Uncomfortable Conversations

Yesterday while at the dinner table, my 4.5 year old asked: “So, which one of us is going to die first? I think daddy will because he’s the oldest.”

This is not the first time the topic of death has come up in our house but that didn’t make it any easier for me as I suppressed a feeling of dread and fear in my belly and took a long swig of water before responding.
I said “We hope that we will all live a very long time and chances are, we will.”. It was the best I could think of on the spot.
Before I had children I was able to respond very matter of factly, in ways I had been instructed to: be calm, reassure the child that mommy or daddy will be here for a very long time and that he has nothing to worry about.
That was a nice theoretical approach, but the reality is that he knows his brother was buried as a newborn (my firstborn son was born still after 9 months of pregnancy).  He knows that death isn’t reserved for older people.  He also knows about earthquakes and fires and accidents that have happened recently that have left people of all ages, well, dead.
That simple reassuring answer I had been trained to give just didn’t seem to cut it for me.

In fact, I knew that he and his friends have been talking about death at school in recent weeks and months and one conversation has been around what people look like when they’re dead.

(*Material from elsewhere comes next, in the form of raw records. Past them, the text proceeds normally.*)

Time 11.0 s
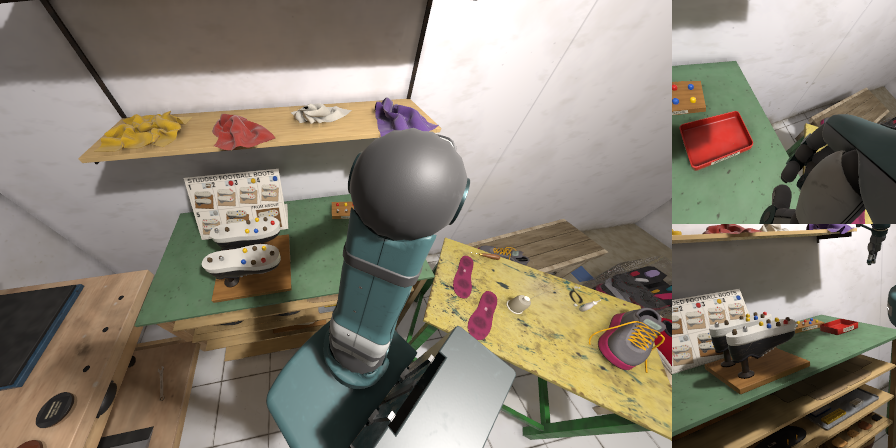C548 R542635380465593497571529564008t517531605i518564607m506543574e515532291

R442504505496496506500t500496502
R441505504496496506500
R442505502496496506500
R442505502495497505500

Are you feeling uncomfortable yet?

Being 4 and a half,  he is at an age where he has quite a few fears and anxieties about mundane and warranted things.  He’s also at a developmental age where he is processing things on a much deeper level than ever before.  It is starting to occur to him that his perspective and experience of the world may not be the only (and most valid) one. In psychological terms, this is a move away from being egocentric.
Death is something that makes many in mainstream US culture very uncomfortable for all sorts of reasons. But it’s not the only topic that kids can become fascinated and even obsessed with that leaves grown ups squirming in our seats and loudly asking for the bowl of brown rice to be passed over STAT.  Our inner voices are screaming “Anything to get the kid to stop talking about death/body parts and processes/skin color etc!!”

Well despite our own discomfort there are a few things we should try to remember:
*A young child’s brain and therefore grasp of a complicated concepts is very very different than an adults. They don’t have all the background knowledge and experience and emotions all connected to the topic. For the child, it’s usually about wonder and curiousity first and foremost. So try your best to answer-in simple terms- focusing on the question that is being asked and not more.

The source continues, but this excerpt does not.